[<prev] [next>] [<thread-prev] [thread-next>] [day] [month] [year] [list]
Message-Id: <20201028133437.212503-2-bjorn.topel@gmail.com>
Date: Wed, 28 Oct 2020 14:34:29 +0100
From: Björn Töpel <bjorn.topel@...il.com>
To: netdev@...r.kernel.org, bpf@...r.kernel.org
Cc: Björn Töpel <bjorn.topel@...el.com>,
magnus.karlsson@...el.com, ast@...nel.org, daniel@...earbox.net,
maciej.fijalkowski@...el.com, sridhar.samudrala@...el.com,
jesse.brandeburg@...el.com, qi.z.zhang@...el.com, kuba@...nel.org,
edumazet@...gle.com, intel-wired-lan@...ts.osuosl.org,
jonathan.lemon@...il.com
Subject: [RFC PATCH bpf-next 1/9] net: introduce biased busy-polling
From: Björn Töpel <bjorn.topel@...el.com>
This change adds a new NAPI mode, called biased busy-polling, which is
an extension to the existing busy-polling mode.
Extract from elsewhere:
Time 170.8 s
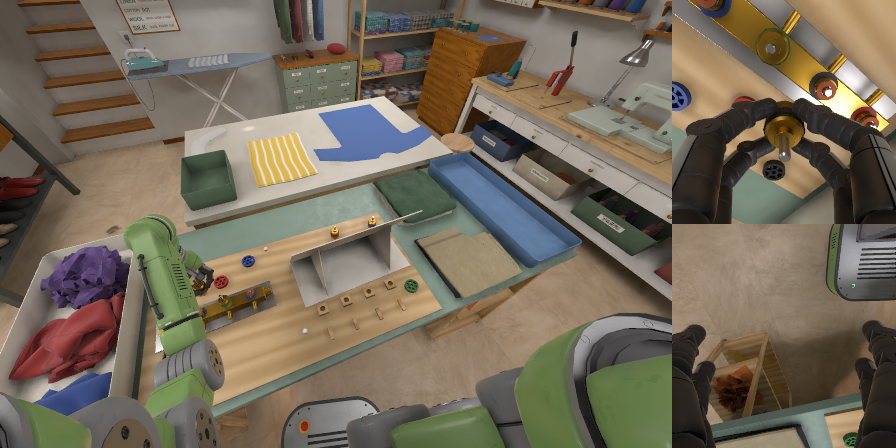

The new mode is
enabled on the socket layer, where a socket setting this option
"promisies" to busy-poll the NAPI context via a system call. When this
mode is enabled, the NAPI context will operate in a mode with
interrupts disabled. The kernel monitors that the busy-polling promise
is fulfilled by an internal watchdog. If the socket fail/stop
performing the busy-polling, the mode will be disabled. The watchdog
is currently 200 ms.
Biased busy-polling follows the same mechanism as the existing
busy-poll; The napi_id is reported to the socket via the skbuff. Later
commits will extend napi_id reporting to XDP, in order to work
correctly with XDP sockets.
Let us walk through a flow of execution:
1. A socket sets the new SO_BIAS_BUSY_POLL socket option to true. The
socket now shows an intent of doing busy-polling. No data has been
received to the socket, so the napi_id of the socket is still 0
(non-valid). As usual for busy-polling, the SO_BUSY_POLL option
also has to be non-zero for biased busy-polling.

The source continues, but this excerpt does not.